Back in 2008, Spain was making slow progress compared to other European countries in terms of FTTH technology. However, in 2014, it became number one in Europe. Telefónica was among the companies that invested billions for state-of-the-art fiber networks during the financial crisis. The company pioneered the “quad-play” in Europe. In telecommunications, quad-play is a marketing term that combines the triple play service of telephone with wireless service provisions, television, and broadband internet access. This strategic bet paid off for Telefónica as it encouraged existing customers and attracted new ones to purchase more services.



Other competitors in the industry soon followed Telefónica. Orange and Vodafone, for example, invested in fiber networks too while Jazztel agreed to roll out fiber networks with Telefónica. By 2017, Telefónica already passed about 18.6 million premises with fiber optic in Spain, ITU News ​​Magazine shared.

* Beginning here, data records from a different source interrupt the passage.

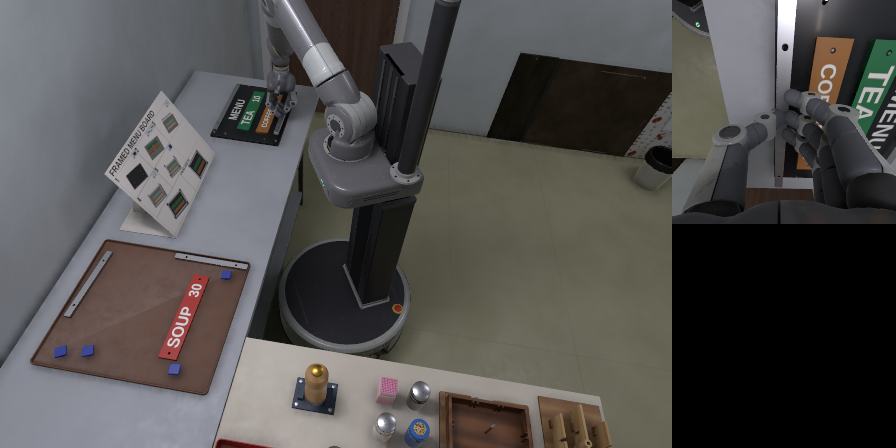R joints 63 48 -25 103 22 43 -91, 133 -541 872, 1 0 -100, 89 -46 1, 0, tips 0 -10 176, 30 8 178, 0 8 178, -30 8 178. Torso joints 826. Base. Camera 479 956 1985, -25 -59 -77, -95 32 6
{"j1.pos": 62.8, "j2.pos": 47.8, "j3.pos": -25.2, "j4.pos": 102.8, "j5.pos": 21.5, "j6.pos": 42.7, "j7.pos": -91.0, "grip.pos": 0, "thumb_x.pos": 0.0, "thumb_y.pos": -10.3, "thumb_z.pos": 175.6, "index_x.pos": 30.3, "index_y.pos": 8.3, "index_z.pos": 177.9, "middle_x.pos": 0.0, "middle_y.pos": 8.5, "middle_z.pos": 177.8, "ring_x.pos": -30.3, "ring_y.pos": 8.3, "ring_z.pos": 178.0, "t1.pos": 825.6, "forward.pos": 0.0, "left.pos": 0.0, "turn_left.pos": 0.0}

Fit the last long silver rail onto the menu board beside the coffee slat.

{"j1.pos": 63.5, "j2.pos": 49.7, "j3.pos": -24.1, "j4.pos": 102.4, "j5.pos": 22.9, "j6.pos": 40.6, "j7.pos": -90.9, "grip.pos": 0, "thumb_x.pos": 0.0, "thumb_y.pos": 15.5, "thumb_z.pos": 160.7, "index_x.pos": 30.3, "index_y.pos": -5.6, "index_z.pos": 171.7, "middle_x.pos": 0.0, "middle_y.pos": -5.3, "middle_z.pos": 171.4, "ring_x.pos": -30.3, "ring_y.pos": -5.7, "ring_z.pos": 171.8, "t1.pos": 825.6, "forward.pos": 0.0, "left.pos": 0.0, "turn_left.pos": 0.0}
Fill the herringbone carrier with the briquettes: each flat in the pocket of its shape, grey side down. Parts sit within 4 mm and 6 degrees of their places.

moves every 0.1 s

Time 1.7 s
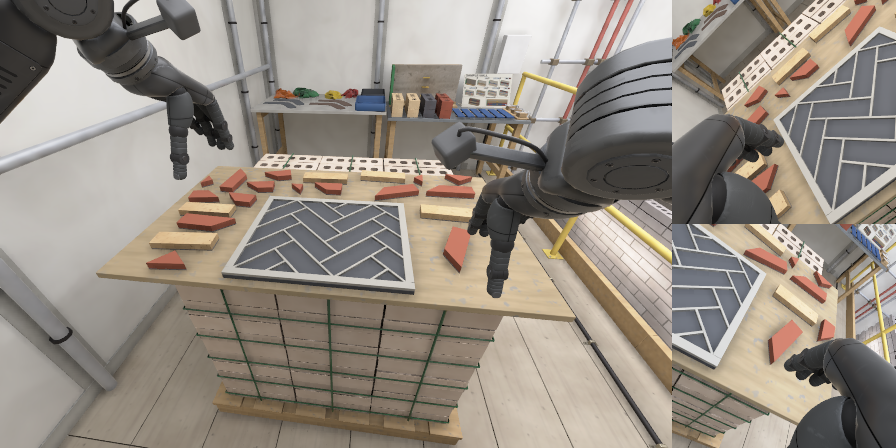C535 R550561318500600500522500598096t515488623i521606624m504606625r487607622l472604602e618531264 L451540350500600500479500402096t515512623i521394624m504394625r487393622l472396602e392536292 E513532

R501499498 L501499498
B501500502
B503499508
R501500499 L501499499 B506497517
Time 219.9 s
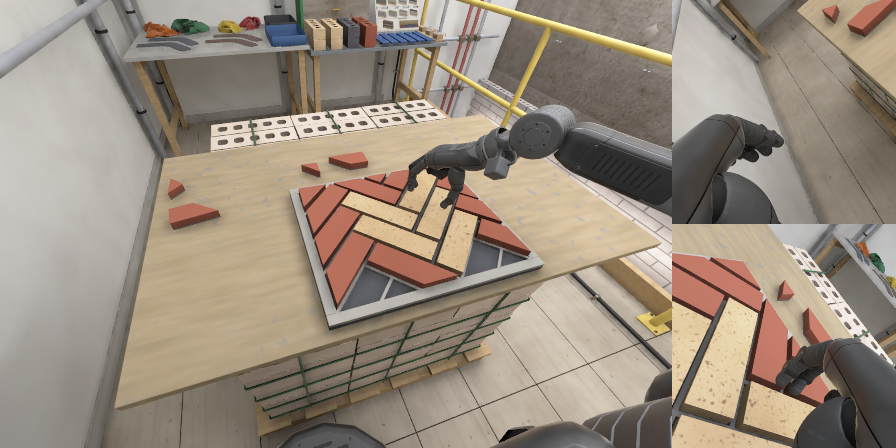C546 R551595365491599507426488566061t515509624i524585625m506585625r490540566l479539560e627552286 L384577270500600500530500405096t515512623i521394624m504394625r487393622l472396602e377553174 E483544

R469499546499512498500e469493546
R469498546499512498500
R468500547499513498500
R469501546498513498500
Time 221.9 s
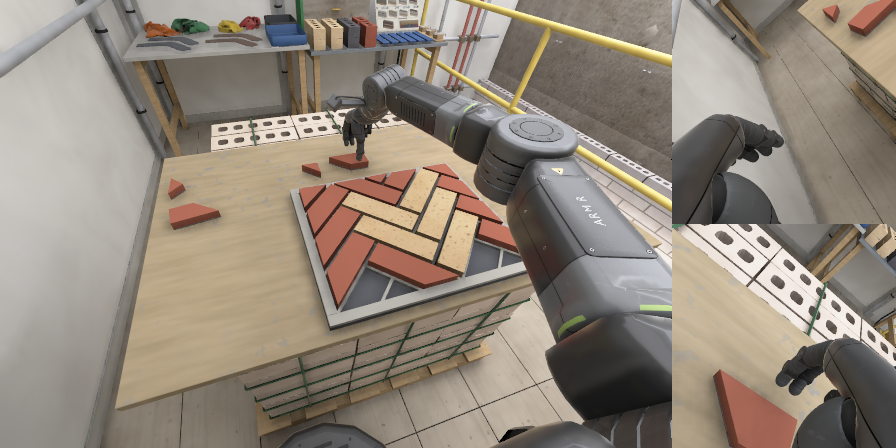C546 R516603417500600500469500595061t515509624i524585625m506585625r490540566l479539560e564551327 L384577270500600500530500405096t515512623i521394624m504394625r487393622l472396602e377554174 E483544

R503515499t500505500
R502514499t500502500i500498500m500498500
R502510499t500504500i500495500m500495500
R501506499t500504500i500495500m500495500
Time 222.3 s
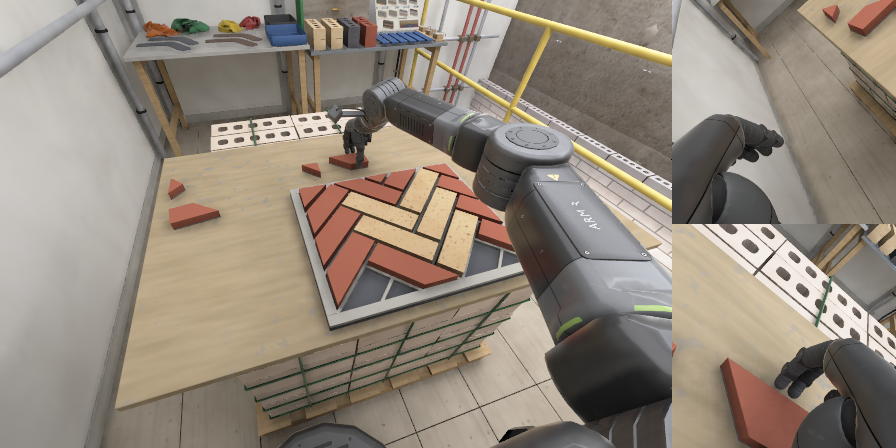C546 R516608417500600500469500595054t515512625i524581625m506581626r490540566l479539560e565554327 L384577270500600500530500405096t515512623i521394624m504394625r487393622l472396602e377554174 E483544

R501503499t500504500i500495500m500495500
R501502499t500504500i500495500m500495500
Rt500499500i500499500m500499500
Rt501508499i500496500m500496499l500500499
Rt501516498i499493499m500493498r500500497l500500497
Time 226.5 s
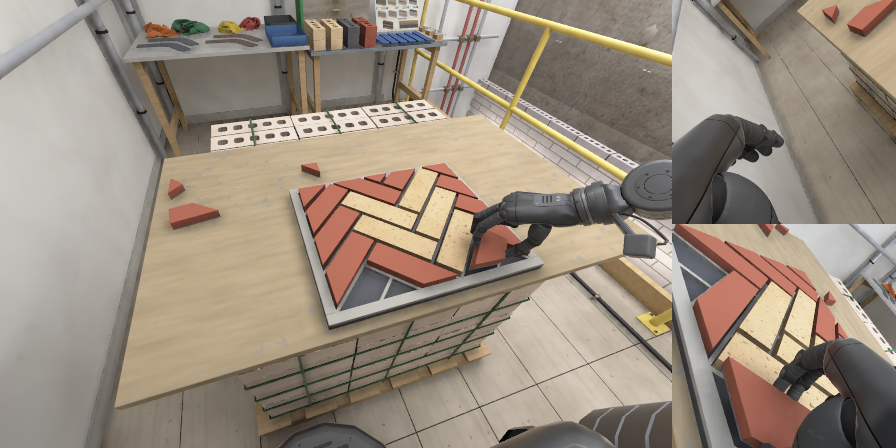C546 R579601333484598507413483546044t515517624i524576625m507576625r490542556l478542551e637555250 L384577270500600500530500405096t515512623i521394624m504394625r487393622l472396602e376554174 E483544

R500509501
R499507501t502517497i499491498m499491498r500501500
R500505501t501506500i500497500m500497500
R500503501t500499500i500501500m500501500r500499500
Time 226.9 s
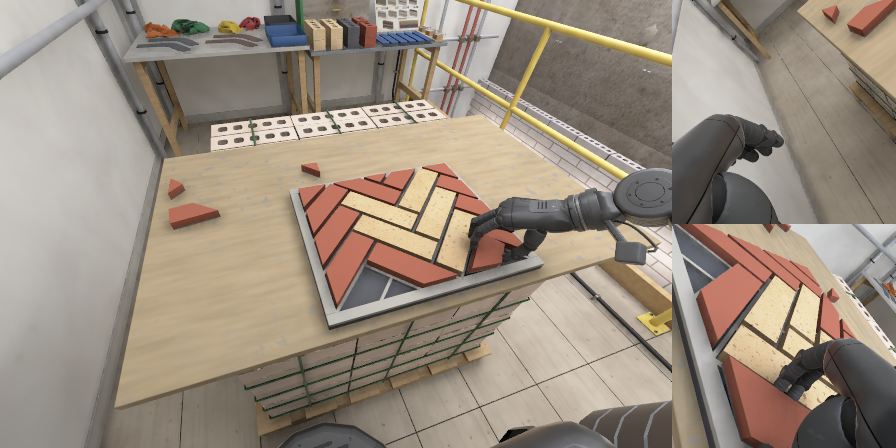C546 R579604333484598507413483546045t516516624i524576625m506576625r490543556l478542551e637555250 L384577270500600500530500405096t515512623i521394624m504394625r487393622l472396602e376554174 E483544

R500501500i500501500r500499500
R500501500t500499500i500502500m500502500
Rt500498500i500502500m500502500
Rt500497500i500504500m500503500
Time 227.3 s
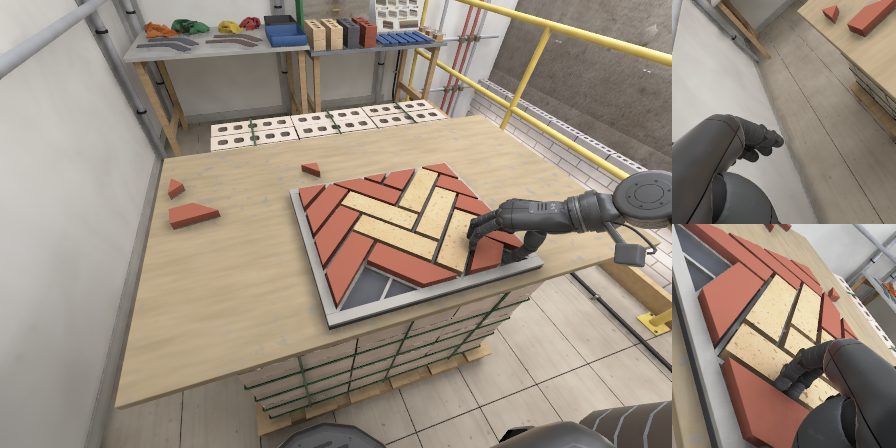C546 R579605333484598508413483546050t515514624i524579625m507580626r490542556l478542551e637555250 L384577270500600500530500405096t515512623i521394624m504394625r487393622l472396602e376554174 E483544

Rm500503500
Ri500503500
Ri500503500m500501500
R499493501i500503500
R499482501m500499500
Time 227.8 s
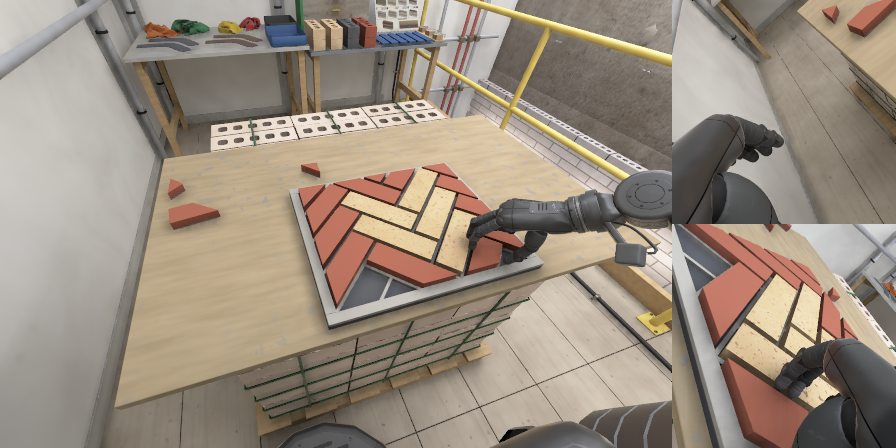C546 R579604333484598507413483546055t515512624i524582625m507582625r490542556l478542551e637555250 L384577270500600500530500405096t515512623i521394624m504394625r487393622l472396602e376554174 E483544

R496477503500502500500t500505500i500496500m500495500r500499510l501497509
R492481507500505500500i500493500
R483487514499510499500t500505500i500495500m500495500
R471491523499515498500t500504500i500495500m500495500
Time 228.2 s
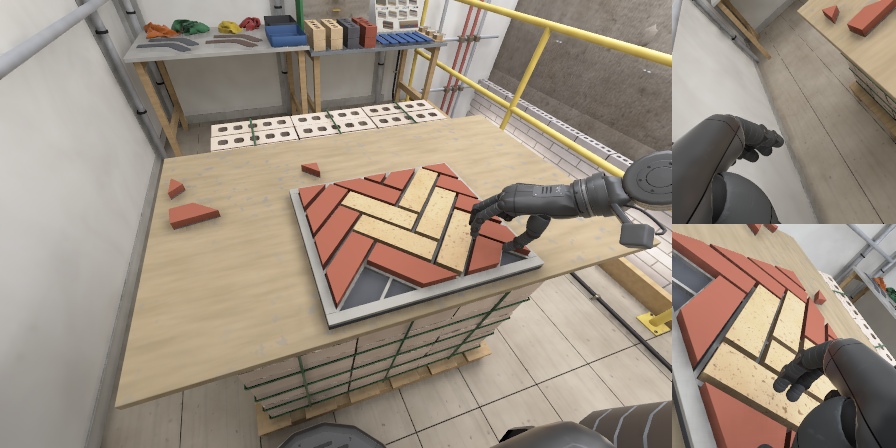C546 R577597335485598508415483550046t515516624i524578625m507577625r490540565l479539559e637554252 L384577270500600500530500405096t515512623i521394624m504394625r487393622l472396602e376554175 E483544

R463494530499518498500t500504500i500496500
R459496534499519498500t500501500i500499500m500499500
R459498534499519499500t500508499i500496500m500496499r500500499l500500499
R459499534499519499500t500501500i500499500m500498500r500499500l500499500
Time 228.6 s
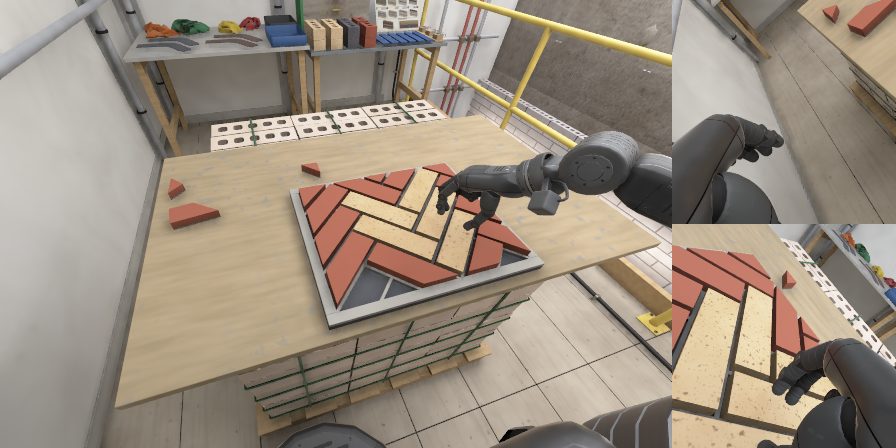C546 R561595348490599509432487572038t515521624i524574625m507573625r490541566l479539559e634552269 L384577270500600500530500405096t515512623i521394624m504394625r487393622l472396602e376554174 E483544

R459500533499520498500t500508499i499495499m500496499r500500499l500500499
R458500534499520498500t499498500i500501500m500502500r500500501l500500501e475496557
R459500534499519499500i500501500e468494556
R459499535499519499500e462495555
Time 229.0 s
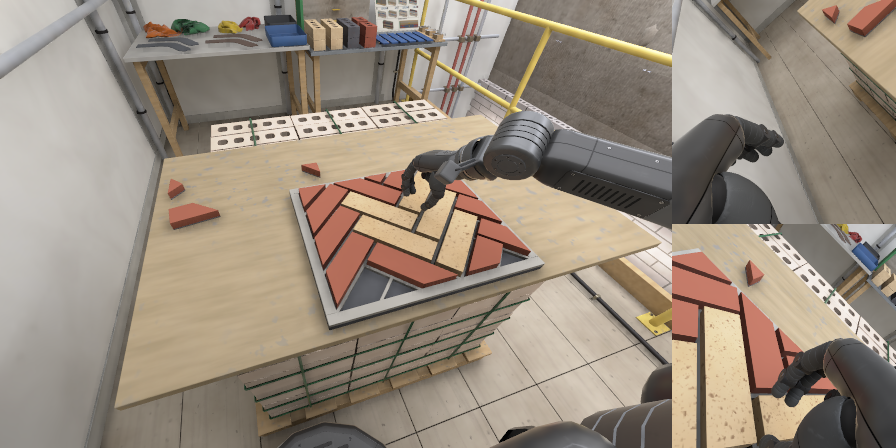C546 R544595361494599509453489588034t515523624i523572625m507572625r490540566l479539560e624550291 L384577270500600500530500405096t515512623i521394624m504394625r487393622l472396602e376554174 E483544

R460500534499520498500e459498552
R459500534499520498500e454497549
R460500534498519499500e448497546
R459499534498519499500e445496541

Operators in the country also had access to the high-quality civil infrastructure needed to connect fiber to homes, including poles, ducts, and manholes.  Landlords were moreover obligated to provide access to the in-building fiber infrastructure and this paved the way for Spain’s super-fast broadband.

Market momentum may prove that 2020 is an exciting year for FTTH companies in Spain. The pandemic has even highlighted the need for faster internet speeds as stay-at-home orders kept people connected to family, work, and school via the internet.